Şu fani dünyada ayaklarımızın bizleri doğru yerlere götürmesi duasıyla, Bıçakçı Dede ve eşinin makamı Cennet olsun. Rabbim rahmetiyle muamele etsin inşallah.
Fatma Rana Çerçi Hanımefendi Çankırı'da öğretmen olarak görev yapıyor...
Bıçakçı Dede ile yaptığı görüşmeyi YEDİİKLİM Dergisinde yayınlamış. Bu görüşmeyle ilgili Dünya Bizim web sayfasında yer alan Şakir Kurtulmuş'un "Bıçakçı Dedelere çok ihtiyacımız var!" başlıklı yazısını mutlaka okuyun.

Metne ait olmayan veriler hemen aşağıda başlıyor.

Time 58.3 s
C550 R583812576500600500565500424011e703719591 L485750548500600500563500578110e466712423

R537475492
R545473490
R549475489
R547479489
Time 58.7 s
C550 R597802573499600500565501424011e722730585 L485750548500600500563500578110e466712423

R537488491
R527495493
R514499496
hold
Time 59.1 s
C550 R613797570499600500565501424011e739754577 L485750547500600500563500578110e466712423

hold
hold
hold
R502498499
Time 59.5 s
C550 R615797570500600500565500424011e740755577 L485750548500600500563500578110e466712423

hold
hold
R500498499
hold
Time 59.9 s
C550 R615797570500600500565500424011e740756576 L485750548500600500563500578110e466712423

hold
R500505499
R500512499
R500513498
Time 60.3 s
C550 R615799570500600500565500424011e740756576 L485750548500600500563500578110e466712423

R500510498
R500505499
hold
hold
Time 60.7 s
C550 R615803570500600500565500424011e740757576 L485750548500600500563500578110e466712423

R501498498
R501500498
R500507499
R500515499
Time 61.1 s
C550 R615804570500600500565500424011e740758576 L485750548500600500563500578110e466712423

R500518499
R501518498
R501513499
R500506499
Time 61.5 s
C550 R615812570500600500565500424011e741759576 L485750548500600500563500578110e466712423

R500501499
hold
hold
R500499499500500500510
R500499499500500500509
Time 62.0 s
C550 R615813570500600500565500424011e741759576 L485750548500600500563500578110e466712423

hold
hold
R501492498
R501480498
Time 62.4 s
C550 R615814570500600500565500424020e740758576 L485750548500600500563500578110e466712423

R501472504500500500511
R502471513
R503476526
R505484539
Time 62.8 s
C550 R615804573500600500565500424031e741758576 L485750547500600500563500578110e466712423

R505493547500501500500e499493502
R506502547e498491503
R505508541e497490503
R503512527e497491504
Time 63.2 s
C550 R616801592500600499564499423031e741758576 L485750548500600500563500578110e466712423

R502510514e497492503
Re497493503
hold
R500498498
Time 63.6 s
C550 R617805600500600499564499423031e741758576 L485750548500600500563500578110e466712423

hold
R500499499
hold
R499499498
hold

www.dunyabizim.com/portre/10898/bicakci-dedelere-cok-ihtiyacimiz-var
---------------------------------------------------------------------------------------------------------------------------
(1)HİLMİ BIYIKLI (Şehit Hv. Uçb. Üçvş.) :
01.06.1947 Tarihinde Çankırı’da dünyaya gelen Hilmi Bıyıklı, Ayşe hanımla evli olup, Uğur İlker adlı bir çocuk babasıdır. 1968 Yılında Hava Uçak Bakım Teknik Okulundan mezun olduktan sonra Hava Kuvvetlerinin çeşitli komutanlıklarında görevlendirilmiştir. 30.08.1974 tarihinde Üst çavuşluğa yükselmiştir. 17.01.1977 Tarihinde Hava Ulaştırma Grup Komutanlığında görevli iken, Hv. Alb. Ruşen Salmanlı yönetimindeki C-47 uçağı ile Eskişehir’den Antalya’ya giderken, Isparta/Sütçüler/Çandır Köyü mevkiinde uçağın dağa çarpması neticesinde şehit olmuştur. Kabri Çankırı Sarı Baba'dadır.